CFS includes Import Tasks that meet common processing requirements. For example, there are Import Tasks to filter advertisements out of HTML files, or divide document content into shorter sections.
Write documents to disk
You can use the IdxWriter
and XmlWriter
tasks to write documents to disk in IDOL IDX or XML format. This allows you to view the information that is being indexed into IDOL Server, so that you can check the information is being indexed as you expected. If necessary, you can then use other import tasks or custom Lua scripts to manipulate and enrich the information.
The CsvWriter
and JsonWriter
tasks write documents to disk in CSV or JSON format. You can also use the SqlWriter
task to write document metadata and content to disk in the form of SQL "insert" statements, so that you can insert the information from the documents into a database.

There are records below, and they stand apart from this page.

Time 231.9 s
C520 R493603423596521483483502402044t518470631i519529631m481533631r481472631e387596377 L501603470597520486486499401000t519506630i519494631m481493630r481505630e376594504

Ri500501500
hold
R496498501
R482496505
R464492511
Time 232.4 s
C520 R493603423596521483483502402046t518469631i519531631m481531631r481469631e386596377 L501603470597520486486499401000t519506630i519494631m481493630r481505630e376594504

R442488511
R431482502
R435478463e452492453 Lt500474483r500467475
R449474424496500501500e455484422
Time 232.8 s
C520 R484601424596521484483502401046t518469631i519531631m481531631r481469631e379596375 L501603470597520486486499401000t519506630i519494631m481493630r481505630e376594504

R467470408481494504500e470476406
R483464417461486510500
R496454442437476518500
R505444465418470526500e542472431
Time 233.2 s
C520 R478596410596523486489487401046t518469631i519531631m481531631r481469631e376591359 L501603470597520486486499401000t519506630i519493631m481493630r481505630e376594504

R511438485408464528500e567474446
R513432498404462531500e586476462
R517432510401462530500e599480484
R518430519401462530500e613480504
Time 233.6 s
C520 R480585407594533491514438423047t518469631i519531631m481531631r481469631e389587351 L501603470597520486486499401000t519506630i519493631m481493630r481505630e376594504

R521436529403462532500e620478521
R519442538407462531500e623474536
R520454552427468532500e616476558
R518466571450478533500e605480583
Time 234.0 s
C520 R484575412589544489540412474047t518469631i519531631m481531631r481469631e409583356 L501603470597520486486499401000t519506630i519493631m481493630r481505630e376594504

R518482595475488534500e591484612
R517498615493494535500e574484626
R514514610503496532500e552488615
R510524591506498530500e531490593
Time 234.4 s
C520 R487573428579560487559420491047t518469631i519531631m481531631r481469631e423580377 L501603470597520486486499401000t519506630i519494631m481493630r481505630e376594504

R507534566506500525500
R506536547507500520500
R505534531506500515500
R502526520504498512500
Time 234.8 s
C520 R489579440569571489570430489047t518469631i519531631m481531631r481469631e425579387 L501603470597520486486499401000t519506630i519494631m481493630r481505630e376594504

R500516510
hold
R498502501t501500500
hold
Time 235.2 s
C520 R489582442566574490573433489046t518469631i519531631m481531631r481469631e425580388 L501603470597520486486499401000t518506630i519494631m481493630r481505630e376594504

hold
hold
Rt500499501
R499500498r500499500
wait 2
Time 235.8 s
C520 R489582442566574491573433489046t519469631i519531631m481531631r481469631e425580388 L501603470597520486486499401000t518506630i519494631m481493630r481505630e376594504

Manipulate and enrich documents
You can use import tasks to enrich documents, without needing to write custom scripts. For example, you can:
-
use the
HtmlExtraction
import task to extract the meaningful content from HTML, and discard advertisements, headers, and sidebars. -
use the
Sectioner
import task to divide document content into shorter sections. Dividing a document can result in more relevant query results, because IDOL can return a specific part of a document in response to a query. -
use the
Eduction
import task to run Eduction. - use the
MediaServerAnalysis
import task to run analysis on image, video, and audio files. You can run analysis tasks such as optical character recognition (OCR), object detection, and face recognition. You can extract speech from audio and video files, and write a transcription of the speech to the document content, which IDOL Server can use for retrieval, clustering, and other operations.
Validate and reject documents
You can use import tasks to reject documents that you do not want to index into IDOL server. For example, the BadFilesFilter
task rejects documents that do not contain valid content. When a document is rejected, it is not processed further and is not indexed into IDOL. However, you can index the document into an IDOL Server that has been configured to handle failed documents.
Run a Lua Script
The Lua task runs a Lua Script. Lua is an embedded scripting language that you can use to manipulate documents and define custom processing rules. CFS includes Lua functions for manipulating documents and running other tasks. For example, you can add, modify, or remove fields and their values.
Configure Import Tasks
Import tasks are configured in the [ImportTasks]
section of the CFS configuration file.
You can run Import Tasks before or after documents are processed by KeyView. Pre import tasks run before KeyView processing. Post Import tasks run after KeyView processing.